The router call is strictly serial — the real API request cannot start until the router responds. The effect is a perceptible delay before streaming begins on every message, making the TUI feel sluggish compared to a fixed-model setup.
The current implementation is equivalent to: to decide whether to drive a Ferrari or a Corolla, you first take an Uber to go ask for directions, then come back to get your car.

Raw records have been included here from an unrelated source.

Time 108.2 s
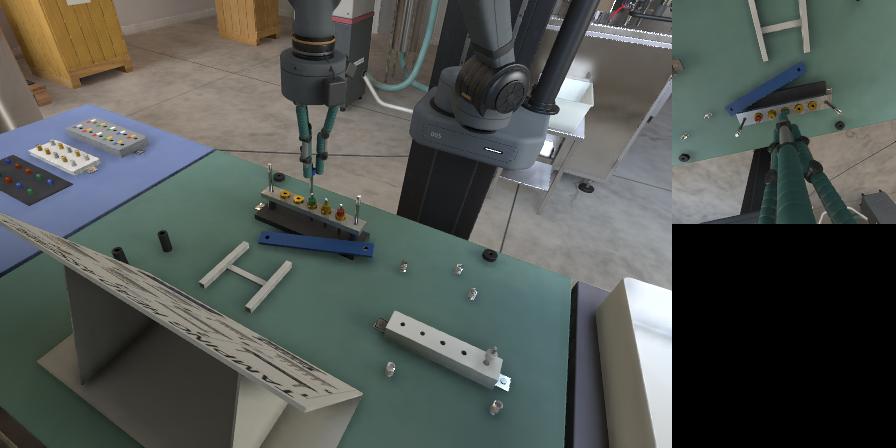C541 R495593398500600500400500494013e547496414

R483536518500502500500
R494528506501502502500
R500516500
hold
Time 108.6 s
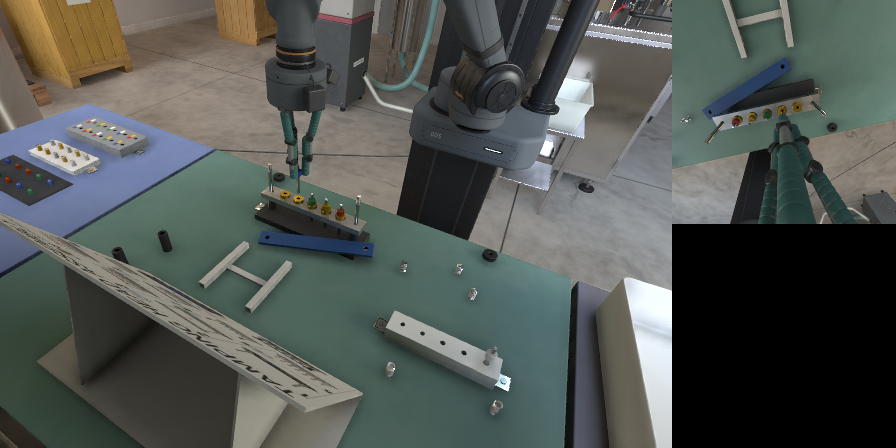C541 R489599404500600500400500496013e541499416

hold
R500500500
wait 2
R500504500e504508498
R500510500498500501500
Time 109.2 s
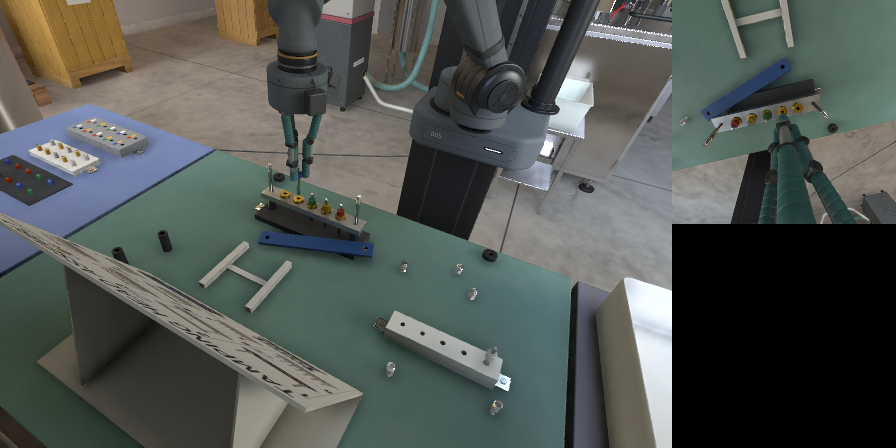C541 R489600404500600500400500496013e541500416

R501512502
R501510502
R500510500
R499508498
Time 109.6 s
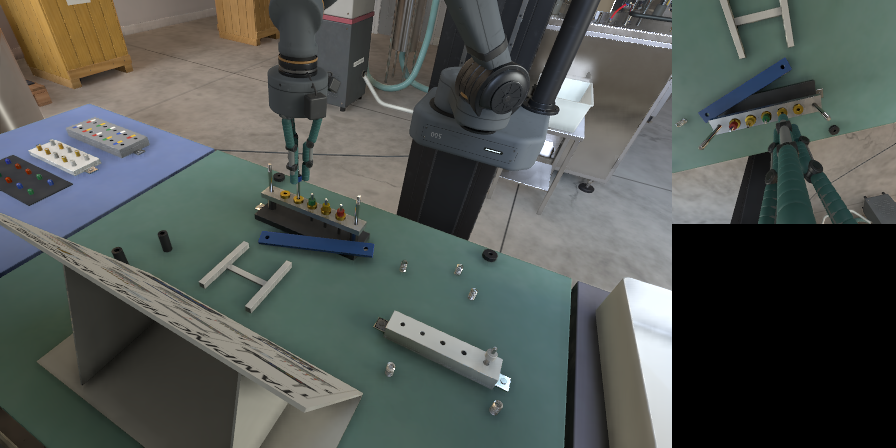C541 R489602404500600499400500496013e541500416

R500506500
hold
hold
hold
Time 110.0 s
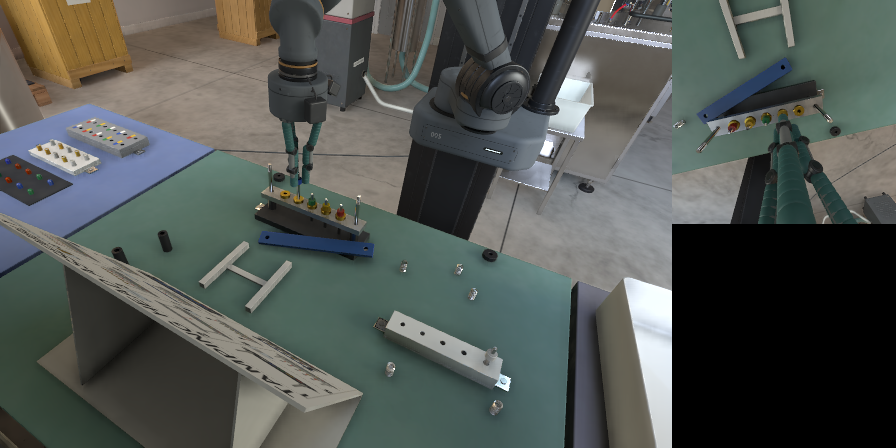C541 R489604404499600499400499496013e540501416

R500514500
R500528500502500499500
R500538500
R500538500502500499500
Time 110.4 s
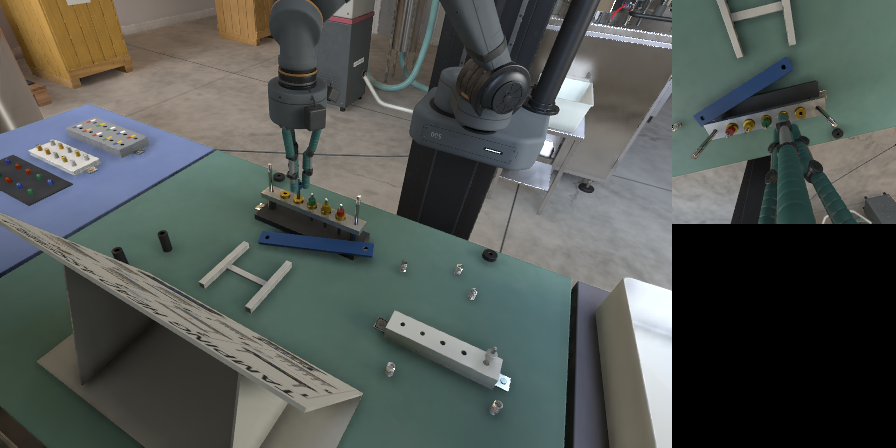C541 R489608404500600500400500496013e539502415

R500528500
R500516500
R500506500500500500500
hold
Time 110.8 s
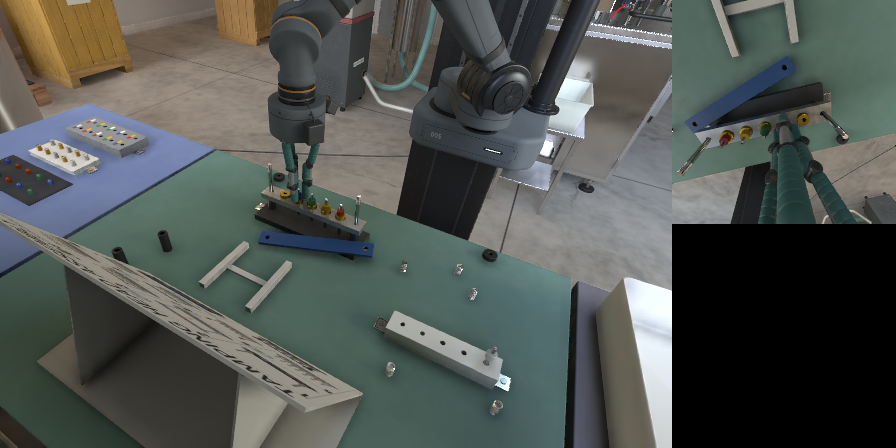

Who is affected: every user who enables model = "auto" (whether via the /model auto command or the Model Picker).
Proposed solution
Replace or supplement the Flash Router with a local, zero-network-cost heuristic that runs first. The router API call should be reserved only for genuinely ambiguous cases the local heuristic cannot confidently resolve.
Concrete proposal:
- Heuristic-first dispatch: Run
auto_model_heuristic() synchronously before any network call. If the heuristic returns a strong signal (e.g. message is very short → Flash, contains complex keywords → Pro), use it immediately and skip the Flash Router entirely.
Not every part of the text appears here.